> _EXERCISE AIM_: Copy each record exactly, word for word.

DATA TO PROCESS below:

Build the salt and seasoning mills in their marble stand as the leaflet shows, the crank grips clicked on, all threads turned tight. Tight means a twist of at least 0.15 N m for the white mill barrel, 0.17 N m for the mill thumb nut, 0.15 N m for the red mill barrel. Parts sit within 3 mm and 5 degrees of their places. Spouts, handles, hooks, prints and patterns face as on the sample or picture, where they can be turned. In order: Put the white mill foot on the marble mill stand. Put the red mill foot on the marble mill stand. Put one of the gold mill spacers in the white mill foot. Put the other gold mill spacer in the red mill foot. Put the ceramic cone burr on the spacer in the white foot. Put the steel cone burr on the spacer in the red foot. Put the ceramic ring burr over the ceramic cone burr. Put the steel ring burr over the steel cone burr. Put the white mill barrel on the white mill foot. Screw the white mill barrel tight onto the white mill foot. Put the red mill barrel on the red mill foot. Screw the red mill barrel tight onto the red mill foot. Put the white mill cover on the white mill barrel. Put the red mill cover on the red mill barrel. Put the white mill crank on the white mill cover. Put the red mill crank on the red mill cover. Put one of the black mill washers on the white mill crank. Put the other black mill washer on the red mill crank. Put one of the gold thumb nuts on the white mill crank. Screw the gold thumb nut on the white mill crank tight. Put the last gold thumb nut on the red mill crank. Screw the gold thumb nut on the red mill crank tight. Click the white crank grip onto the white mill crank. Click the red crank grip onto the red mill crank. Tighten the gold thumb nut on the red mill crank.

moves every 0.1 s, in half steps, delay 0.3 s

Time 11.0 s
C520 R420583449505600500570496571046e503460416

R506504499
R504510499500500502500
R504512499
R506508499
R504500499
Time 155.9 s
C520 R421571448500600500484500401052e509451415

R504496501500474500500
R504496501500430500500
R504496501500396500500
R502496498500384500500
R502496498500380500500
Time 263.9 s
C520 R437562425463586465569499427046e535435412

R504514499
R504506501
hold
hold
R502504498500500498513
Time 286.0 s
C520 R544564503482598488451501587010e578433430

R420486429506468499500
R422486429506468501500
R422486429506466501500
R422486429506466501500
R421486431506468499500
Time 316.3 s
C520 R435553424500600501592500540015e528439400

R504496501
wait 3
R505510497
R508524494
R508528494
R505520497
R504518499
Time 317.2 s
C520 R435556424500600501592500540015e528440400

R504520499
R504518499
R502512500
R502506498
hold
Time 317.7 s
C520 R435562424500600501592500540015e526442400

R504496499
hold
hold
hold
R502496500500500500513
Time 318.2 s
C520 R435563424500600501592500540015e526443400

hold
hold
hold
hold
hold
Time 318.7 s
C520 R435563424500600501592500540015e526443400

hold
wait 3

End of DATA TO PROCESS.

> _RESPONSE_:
Build the salt and seasoning mills in their marble stand as the leaflet shows, the crank grips clicked on, all threads turned tight. Tight means a twist of at least 0.15 N m for the white mill barrel, 0.17 N m for the mill thumb nut, 0.15 N m for the red mill barrel. Parts sit within 3 mm and 5 degrees of their places. Spouts, handles, hooks, prints and patterns face as on the sample or picture, where they can be turned. In order: Put the white mill foot on the marble mill stand. Put the red mill foot on the marble mill stand. Put one of the gold mill spacers in the white mill foot. Put the other gold mill spacer in the red mill foot. Put the ceramic cone burr on the spacer in the white foot. Put the steel cone burr on the spacer in the red foot. Put the ceramic ring burr over the ceramic cone burr. Put the steel ring burr over the steel cone burr. Put the white mill barrel on the white mill foot. Screw the white mill barrel tight onto the white mill foot. Put the red mill barrel on the red mill foot. Screw the red mill barrel tight onto the red mill foot. Put the white mill cover on the white mill barrel. Put the red mill cover on the red mill barrel. Put the white mill crank on the white mill cover. Put the red mill crank on the red mill cover. Put one of the black mill washers on the white mill crank. Put the other black mill washer on the red mill crank. Put one of the gold thumb nuts on the white mill crank. Screw the gold thumb nut on the white mill crank tight. Put the last gold thumb nut on the red mill crank. Screw the gold thumb nut on the red mill crank tight. Click the white crank grip onto the white mill crank. Click the red crank grip onto the red mill crank. Tighten the gold thumb nut on the red mill crank.

moves every 0.1 s, in half steps, delay 0.3 s

Time 11.0 s
C520 R420583449505600500570496571046e503460416

R506504499
R504510499500500502500
R504512499
R506508499
R504500499
Time 155.9 s
C520 R421571448500600500484500401052e509451415

R504496501500474500500
R504496501500430500500
R504496501500396500500
R502496498500384500500
R502496498500380500500
Time 263.9 s
C520 R437562425463586465569499427046e535435412

R504514499
R504506501
hold
hold
R502504498500500498513
Time 286.0 s
C520 R544564503482598488451501587010e578433430

R420486429506468499500
R422486429506468501500
R422486429506466501500
R422486429506466501500
R421486431506468499500
Time 316.3 s
C520 R435553424500600501592500540015e528439400

R504496501
wait 3
R505510497
R508524494
R508528494
R505520497
R504518499
Time 317.2 s
C520 R435556424500600501592500540015e528440400

R504520499
R504518499
R502512500
R502506498
hold
Time 317.7 s
C520 R435562424500600501592500540015e526442400

R504496499
hold
hold
hold
R502496500500500500513
Time 318.2 s
C520 R435563424500600501592500540015e526443400

hold
hold
hold
hold
hold
Time 318.7 s
C520 R435563424500600501592500540015e526443400

hold
wait 3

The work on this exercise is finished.